The study tracked 75 million tweets from 773 US cities and found that the pattern held even in high-income areas, where people would be at least somewhat insulated from heat and cold. It couldn’t trace the demographics of hate tweeters but it could trace their targets: primarily members of the Black, Latino, and LGBTQetc. communities. 

Women aren’t on the target list. (Are women a community? Is any demographic group?) I’m not sure if that indicates a hole in the study’s design or a startling sociological insight. Seventy-five years of life experience (admittedly, I didn’t spend all of it on Twitter) says it’s a flaw in the study’s design.

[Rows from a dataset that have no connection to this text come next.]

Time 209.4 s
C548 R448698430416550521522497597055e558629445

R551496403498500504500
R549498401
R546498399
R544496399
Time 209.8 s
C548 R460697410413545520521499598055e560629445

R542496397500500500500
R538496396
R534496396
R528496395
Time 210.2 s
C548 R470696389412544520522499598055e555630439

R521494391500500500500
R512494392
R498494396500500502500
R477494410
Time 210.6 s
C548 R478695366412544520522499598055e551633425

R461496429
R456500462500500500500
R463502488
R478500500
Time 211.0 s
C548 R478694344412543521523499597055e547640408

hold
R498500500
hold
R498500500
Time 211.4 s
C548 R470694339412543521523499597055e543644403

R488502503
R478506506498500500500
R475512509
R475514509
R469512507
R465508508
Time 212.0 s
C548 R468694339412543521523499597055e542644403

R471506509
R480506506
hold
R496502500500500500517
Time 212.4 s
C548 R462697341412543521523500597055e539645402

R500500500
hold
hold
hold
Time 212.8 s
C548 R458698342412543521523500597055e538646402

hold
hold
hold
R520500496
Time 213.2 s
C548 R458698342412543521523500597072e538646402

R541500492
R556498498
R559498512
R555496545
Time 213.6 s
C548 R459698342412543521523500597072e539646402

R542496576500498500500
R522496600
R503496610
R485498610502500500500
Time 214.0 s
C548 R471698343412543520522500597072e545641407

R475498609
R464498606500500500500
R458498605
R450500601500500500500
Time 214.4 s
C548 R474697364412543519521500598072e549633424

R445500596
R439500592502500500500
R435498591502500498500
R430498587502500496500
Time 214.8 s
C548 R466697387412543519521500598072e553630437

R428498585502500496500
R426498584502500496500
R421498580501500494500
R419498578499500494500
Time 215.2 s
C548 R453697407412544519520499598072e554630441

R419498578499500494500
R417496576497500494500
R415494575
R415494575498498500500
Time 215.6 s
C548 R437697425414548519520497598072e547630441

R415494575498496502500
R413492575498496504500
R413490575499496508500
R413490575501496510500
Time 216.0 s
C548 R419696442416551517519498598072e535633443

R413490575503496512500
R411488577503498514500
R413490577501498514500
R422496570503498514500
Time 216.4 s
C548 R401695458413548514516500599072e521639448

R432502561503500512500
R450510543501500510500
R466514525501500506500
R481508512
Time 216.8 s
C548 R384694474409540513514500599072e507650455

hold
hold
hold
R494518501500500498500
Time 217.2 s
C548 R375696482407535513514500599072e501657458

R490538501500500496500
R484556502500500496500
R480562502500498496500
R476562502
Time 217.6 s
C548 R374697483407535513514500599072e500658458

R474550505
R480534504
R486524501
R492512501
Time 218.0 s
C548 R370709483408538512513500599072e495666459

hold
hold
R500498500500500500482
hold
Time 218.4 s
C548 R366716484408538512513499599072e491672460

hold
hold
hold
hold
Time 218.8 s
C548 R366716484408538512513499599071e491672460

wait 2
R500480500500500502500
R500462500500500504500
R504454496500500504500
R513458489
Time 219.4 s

The study–or at least the article on it–didn’t mention rain, snow, or other storms.

 

Your feel-good story for the week

A girl named Madeline (age not specified) sent a letter to her county government saying, “Dear LA County, I would like your approval if I can have a unicorn in my backyard if I can find one.”

The letter found its way to the department of animal care and control, and its director (or someone else on her behalf) sent Madeline a metal tag stamped “Permanent Unicorn License,” along with a fuzzy unicorn–white with pink ears, purple hooves, and a silver horn. The country did set some conditions though: Any sparkles or glitter sprinkled on the animal have to be nontoxic and biodegradable and the unicorn has be fed watermelon at least once a week.